As marketers begin to recognize the importance of user-generated content, content creators have found themselves at the center of a growing gaming and esports economy. In response to this influx of brand activity, creators have had to balance their new opportunities with the needs of their meticulously cultivated communities.
Karl Jacobs is one such creator. The 23-year-old first went live on Twitch in 2017, but his big break came in 2019, when Charles “MrBro” Donaldson, the brother of leading YouTuber Jimmy “MrBeast” Donaldson, invited Jacobs to edit his YouTube channel. Jacobs soon became a cameraman for MrBeast, then a full-fledged member of the YouTuber’s on-screen crew.
Since then, Jacobs has made a name for himself as a prominent YouTuber and Twitch streamer in his own right, building a social media following of over 24 million across platforms, according to the data platform GEEIQ. Jacobs’ wheelhouse is Twitch, where he is one of the most-watched streamers, according to data pulled from Twitch Stats.
Brand partnerships are a standard practice for the creators in MrBeast’s sphere; MrBeast himself is infamous for lending his name to activations that have included a massive giveaway with Current and the launch of a restaurant chain, MrBeast Burger, in 2020. Jacobs is also getting into brand partnerships. Jacobs caught up with Digiday about how he balances his brand partnerships with the preferences of his community.
This interview has been lightly edited and condensed for clarity.
What considerations do you weigh when approached by a potential brand partner?
When a brand reaches out, it goes through waves of, like, “is it actually going to make it as a brand deal that I do?”
The first wave is the most important: is it going to fit into the type of content I like making? Is it going to fit into my brand as a whole? Because if not, then just immediately, right there, I’m going to cut it off before I even hear how much money it could be. I don’t want to be heartbroken. The second wave would be to hear what the deliverables are, what they’re lenient on and what they are hoping to get out of it, to see if it’s a good fit in that sense. And then the third wave would be hearing what their budget is, and if it fits with me.
What are examples of partnerships that were a good fit, and why?
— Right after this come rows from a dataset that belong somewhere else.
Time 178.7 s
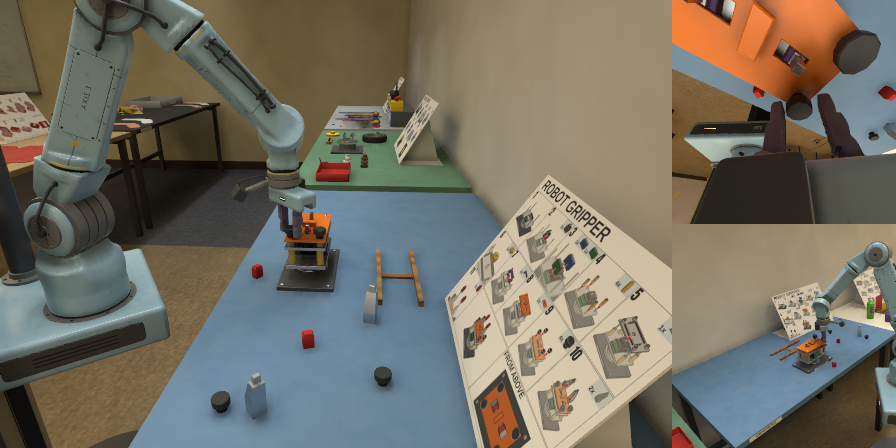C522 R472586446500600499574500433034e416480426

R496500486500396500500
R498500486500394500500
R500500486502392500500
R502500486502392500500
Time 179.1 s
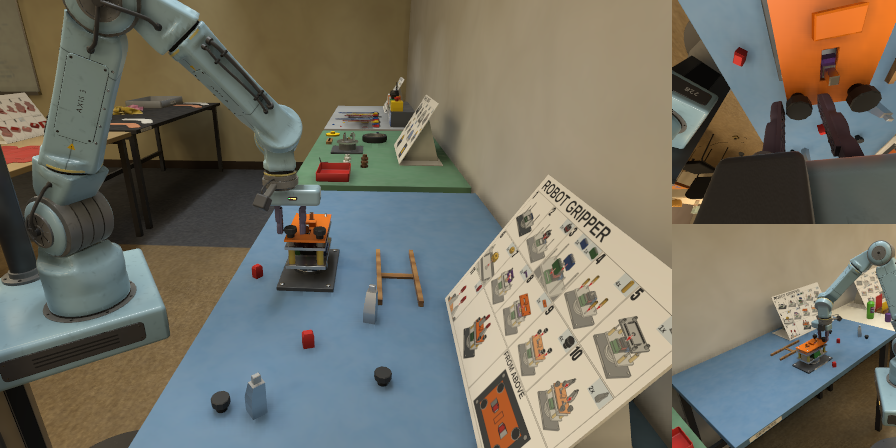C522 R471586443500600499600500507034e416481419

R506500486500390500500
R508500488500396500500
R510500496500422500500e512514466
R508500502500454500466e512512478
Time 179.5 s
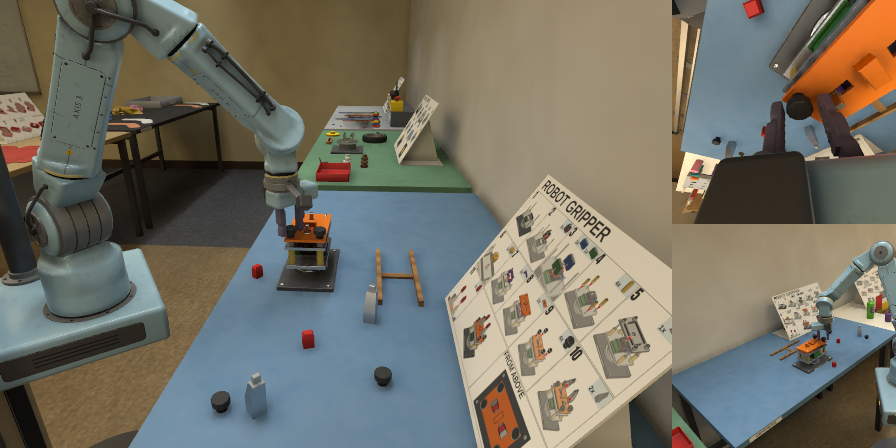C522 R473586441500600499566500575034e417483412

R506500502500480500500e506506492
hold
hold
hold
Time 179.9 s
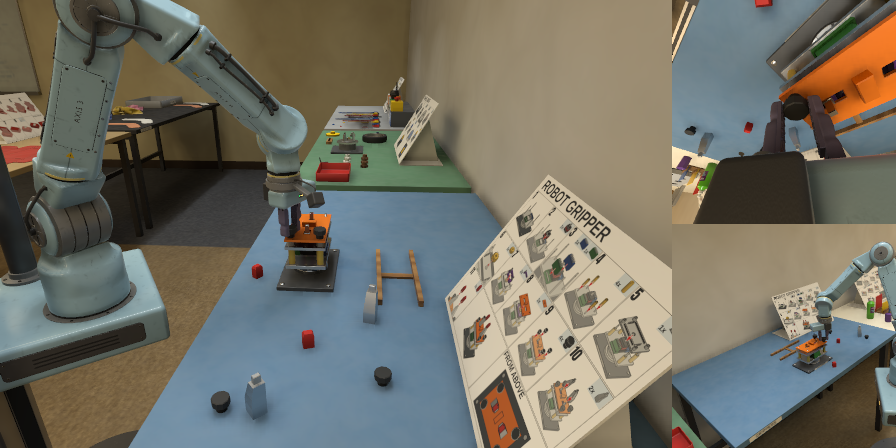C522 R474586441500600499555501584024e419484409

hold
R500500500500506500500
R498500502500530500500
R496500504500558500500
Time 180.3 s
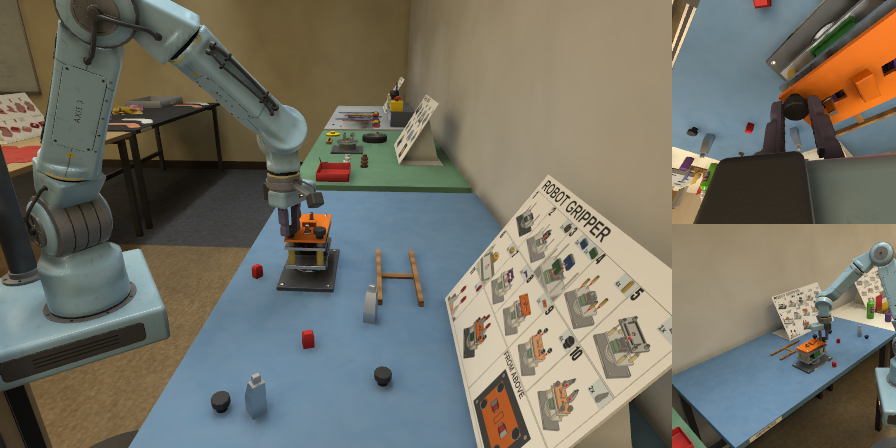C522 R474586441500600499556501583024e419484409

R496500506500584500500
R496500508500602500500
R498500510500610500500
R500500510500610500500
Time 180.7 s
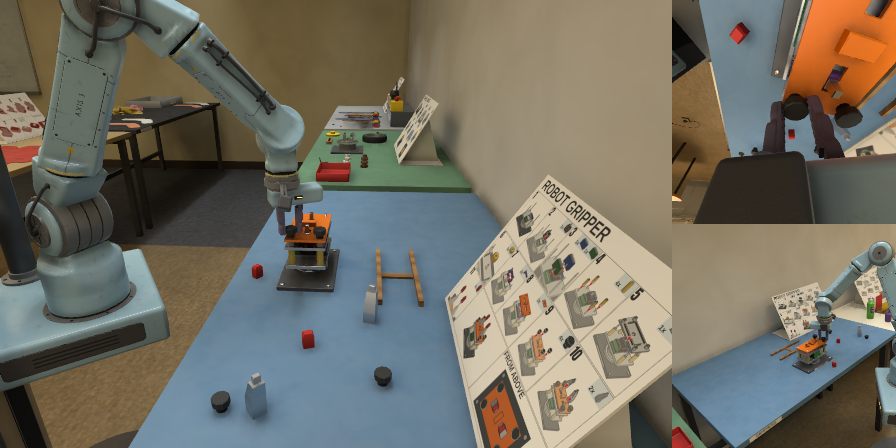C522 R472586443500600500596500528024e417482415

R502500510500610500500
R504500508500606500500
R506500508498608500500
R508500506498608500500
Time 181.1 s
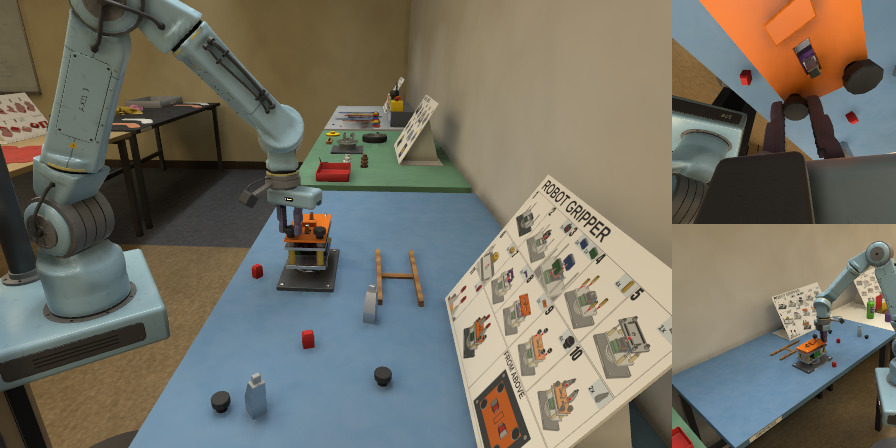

A perfect example is that I had been talking to my management team about trying to give me rights to watch certain cartoons on my stream — like, doing watch parties on my stream. I’m super passionate about animation, and it’s something that my community knows, and through me, my community has a passion for animation as well. And then Adult Swim reached out to ask me to co-stream their festival as a sponsorship. So they gave me the entire schedule of the festival and told me to pick two hours out of it to do a watch party stream, and it lined up perfectly.
Another example would be that I did a partnership through StreamElements for Spotify Wrapped, which gives you a rundown of all the music that you’ve listened to on Spotify for the year. I go over my Spotify Wrapped in front of my stream, and they get to see my live reaction to figuring out what I’ve listened to the most, what artists I like and stuff like that. And it really made for a fun stream of, like, the streamer exposing himself, in a good way, to his community.
You became famous through YouTube, but now primarily stream on Twitch. How are these considerations different for each type of creator?
Compared to a YouTuber, or somebody that does short-form content, I think a livestreamer inherently shows who they are much more than most other content creators, just because they’re live for hours at a time. It’s not a hit record, then edit type thing; it’s all raw, live reactions. So, because of that, I think livestreamers are put in a spot where their sponsorships have to be a little bit more organic, or else it comes across more as selling out.
You’ve sold Karl-Jacobs-branded merchandise. How have you been able to turn yourself into a brand while maintaining a genuine connection to your community?
I’ve been very, very calculated in the way that I’ve tried to grow my community in a way that I can still be in touch with them. A big way that I interact with my fan base, to try to get a good understanding of how they feel about certain types of content, is I have a private Twitter account that I keep at around 100,000 followers, which I use as a way to kind of weed out people that aren’t necessarily a fan of me — that just follow me. So, if I only open it a little bit at a time, then it’s only the actual, real, hardcore people in the community. To get a really good look at what the real fan base is looking for, in terms of content.
It’s almost like a market research group.
Exactly, yeah. I love that — I love A/B testing stuff, I love looking at direct cause-effect type things, so it’s perfect for that.
What are the demographics of your community — who is the prototypical Karl Jacobs viewer?
I’d say my demographic is generally teenagers and skews female, definitely. I’d say it’s kids to teenagers to young adults, but I know that’s a large range. I came from MrBeast — that’s where I originally had built my following, and that skews a little bit more male, and a little bit younger. Then, my Twitch community skews much more female and a little bit older. So that’s what I’m working with.
I know that brands kind of froth at the mouth for the kind of people that watch my stream. That’s almost a bigger reason for me to be more careful about what brands I work with because I know that it could have a lasting impact. And I’ve done a pretty good job building a community of people that really, genuinely trust me. They trust that whenever I give them content, it’s going to be good content and that whenever I bring up a sponsorship, it’s actually something that I genuinely back, to a degree.